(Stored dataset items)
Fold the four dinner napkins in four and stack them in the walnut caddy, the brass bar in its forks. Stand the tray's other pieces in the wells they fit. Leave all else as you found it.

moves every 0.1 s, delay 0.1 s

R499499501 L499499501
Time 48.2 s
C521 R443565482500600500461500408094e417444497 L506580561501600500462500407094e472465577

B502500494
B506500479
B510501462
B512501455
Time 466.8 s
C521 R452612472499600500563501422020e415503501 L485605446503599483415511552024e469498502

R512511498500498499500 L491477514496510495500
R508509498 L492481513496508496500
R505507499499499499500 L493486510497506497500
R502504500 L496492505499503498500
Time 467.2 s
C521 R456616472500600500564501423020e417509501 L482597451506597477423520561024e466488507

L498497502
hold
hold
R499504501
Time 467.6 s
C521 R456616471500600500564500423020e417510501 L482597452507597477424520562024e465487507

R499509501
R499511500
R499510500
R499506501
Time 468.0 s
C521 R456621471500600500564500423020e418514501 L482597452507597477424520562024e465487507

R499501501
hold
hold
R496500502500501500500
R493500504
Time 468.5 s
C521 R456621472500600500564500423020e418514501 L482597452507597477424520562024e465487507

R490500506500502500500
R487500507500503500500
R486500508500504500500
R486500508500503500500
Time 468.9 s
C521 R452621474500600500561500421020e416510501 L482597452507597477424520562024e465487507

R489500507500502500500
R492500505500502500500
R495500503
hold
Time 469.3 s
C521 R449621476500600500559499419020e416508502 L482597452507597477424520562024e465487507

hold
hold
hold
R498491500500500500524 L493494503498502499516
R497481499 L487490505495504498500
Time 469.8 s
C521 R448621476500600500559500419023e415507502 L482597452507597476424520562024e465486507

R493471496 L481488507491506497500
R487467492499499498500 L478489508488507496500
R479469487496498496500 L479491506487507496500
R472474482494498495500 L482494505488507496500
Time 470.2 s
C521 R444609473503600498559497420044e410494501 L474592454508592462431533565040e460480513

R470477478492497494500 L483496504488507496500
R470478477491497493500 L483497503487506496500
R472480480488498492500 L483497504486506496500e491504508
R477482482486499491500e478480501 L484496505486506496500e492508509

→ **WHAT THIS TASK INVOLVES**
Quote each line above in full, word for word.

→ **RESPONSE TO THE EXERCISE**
Fold the four dinner napkins in four and stack them in the walnut caddy, the brass bar in its forks. Stand the tray's other pieces in the wells they fit. Leave all else as you found it.

moves every 0.1 s, delay 0.1 s

R499499501 L499499501
Time 48.2 s
C521 R443565482500600500461500408094e417444497 L506580561501600500462500407094e472465577

B502500494
B506500479
B510501462
B512501455
Time 466.8 s
C521 R452612472499600500563501422020e415503501 L485605446503599483415511552024e469498502

R512511498500498499500 L491477514496510495500
R508509498 L492481513496508496500
R505507499499499499500 L493486510497506497500
R502504500 L496492505499503498500
Time 467.2 s
C521 R456616472500600500564501423020e417509501 L482597451506597477423520561024e466488507

L498497502
hold
hold
R499504501
Time 467.6 s
C521 R456616471500600500564500423020e417510501 L482597452507597477424520562024e465487507

R499509501
R499511500
R499510500
R499506501
Time 468.0 s
C521 R456621471500600500564500423020e418514501 L482597452507597477424520562024e465487507

R499501501
hold
hold
R496500502500501500500
R493500504
Time 468.5 s
C521 R456621472500600500564500423020e418514501 L482597452507597477424520562024e465487507

R490500506500502500500
R487500507500503500500
R486500508500504500500
R486500508500503500500
Time 468.9 s
C521 R452621474500600500561500421020e416510501 L482597452507597477424520562024e465487507

R489500507500502500500
R492500505500502500500
R495500503
hold
Time 469.3 s
C521 R449621476500600500559499419020e416508502 L482597452507597477424520562024e465487507

hold
hold
hold
R498491500500500500524 L493494503498502499516
R497481499 L487490505495504498500
Time 469.8 s
C521 R448621476500600500559500419023e415507502 L482597452507597476424520562024e465486507

R493471496 L481488507491506497500
R487467492499499498500 L478489508488507496500
R479469487496498496500 L479491506487507496500
R472474482494498495500 L482494505488507496500
Time 470.2 s
C521 R444609473503600498559497420044e410494501 L474592454508592462431533565040e460480513

R470477478492497494500 L483496504488507496500
R470478477491497493500 L483497503487506496500
R472480480488498492500 L483497504486506496500e491504508
R477482482486499491500e478480501 L484496505486506496500e492508509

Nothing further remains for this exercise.